The Cultural Roots Of the Royal Baby CrazeJuly 29th, 2013 by Dean Foster | Discuss This »
Every country has a defining cultural issue. In the United States, whether or not we like to admit it, that issue is race. Internationally, our nation’s racial tensions are not a well-kept secret and according to many of our global neighbors they are a defining characteristic of American life. If you cross the pond to the United Kingdom the defining cultural issue is not race, it is class. Where here, race drives a large part of our cultural discussion; in the U.K. that major national theme becomes an issue of social status.
The most recent international example of Britain’s class obsession can be seen in the birth of the royal baby. The country’s mania (and indeed the international mania) over the royal pregnancy, the royal baby bump, and ultimately the royal birth finds its roots in a conversation about social hierarchy. When talking about the U.K. you are dealing with a society firmly and historically built around the delineations of class. The royal family, quite obviously, is the very top of this classist pyramid, and for that reason it is only natural for Britons to focus their attention on every nuance of these royal lives.

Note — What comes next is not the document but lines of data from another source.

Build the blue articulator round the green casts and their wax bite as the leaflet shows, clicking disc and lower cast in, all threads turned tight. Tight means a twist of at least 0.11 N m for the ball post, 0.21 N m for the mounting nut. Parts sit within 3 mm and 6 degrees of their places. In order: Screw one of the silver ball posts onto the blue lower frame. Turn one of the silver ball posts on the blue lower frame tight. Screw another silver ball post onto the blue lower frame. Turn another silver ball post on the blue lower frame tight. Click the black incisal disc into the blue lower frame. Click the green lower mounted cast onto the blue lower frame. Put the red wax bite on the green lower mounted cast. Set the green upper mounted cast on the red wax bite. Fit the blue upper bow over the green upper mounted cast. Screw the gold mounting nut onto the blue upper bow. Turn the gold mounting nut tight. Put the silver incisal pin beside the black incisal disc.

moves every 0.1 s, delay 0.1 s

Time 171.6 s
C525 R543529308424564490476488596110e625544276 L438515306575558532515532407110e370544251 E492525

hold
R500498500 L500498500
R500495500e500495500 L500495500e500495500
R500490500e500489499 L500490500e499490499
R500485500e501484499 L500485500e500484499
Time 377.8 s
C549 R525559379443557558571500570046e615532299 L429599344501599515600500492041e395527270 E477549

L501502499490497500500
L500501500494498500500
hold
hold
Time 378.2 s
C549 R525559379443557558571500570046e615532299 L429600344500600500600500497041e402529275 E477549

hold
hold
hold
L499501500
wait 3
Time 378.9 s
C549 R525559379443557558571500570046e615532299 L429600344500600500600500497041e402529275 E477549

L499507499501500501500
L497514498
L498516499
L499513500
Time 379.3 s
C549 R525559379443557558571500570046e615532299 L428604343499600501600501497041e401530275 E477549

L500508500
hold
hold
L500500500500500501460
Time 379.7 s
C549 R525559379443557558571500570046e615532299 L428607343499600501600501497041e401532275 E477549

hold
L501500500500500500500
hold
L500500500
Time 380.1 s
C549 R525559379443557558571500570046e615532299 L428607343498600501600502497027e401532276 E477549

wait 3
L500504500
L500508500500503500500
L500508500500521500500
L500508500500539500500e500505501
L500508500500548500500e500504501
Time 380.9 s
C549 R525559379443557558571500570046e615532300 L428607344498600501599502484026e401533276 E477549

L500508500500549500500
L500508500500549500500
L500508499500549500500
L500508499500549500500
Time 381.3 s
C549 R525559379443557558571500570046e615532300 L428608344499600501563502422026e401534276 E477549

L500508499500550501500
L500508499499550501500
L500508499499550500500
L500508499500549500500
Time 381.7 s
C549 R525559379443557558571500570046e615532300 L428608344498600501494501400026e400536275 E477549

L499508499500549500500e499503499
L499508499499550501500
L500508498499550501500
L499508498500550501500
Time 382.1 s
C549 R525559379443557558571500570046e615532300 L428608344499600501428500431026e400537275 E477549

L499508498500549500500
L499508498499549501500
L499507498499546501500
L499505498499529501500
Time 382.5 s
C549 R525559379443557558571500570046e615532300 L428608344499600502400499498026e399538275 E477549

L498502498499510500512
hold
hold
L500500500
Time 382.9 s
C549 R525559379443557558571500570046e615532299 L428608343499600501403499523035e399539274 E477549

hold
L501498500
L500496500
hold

Within the United Kingdom this issue of class is directly addressed and is a fundamental property of daily life. Britons know how to behave with other Britons once class has been established, and take social comfort in their membership to a particular social ranking. Certainly people harbor desires to rise, economically speaking, but someone’s social roots always remain intact. The monarchy is the most real, powerful, and existing symbol of class in today’s England. Events that occur regarding the monarchy become flashpoints for all the feelings, understandings, meanings, and history of British class identity. With all that in mind, the event of the royal birth is far more important than the birth itself. It becomes an opportunity for Britons to reaffirm this hierarchy, restate their class identity, and reaffirm their faith in the society that this is built upon.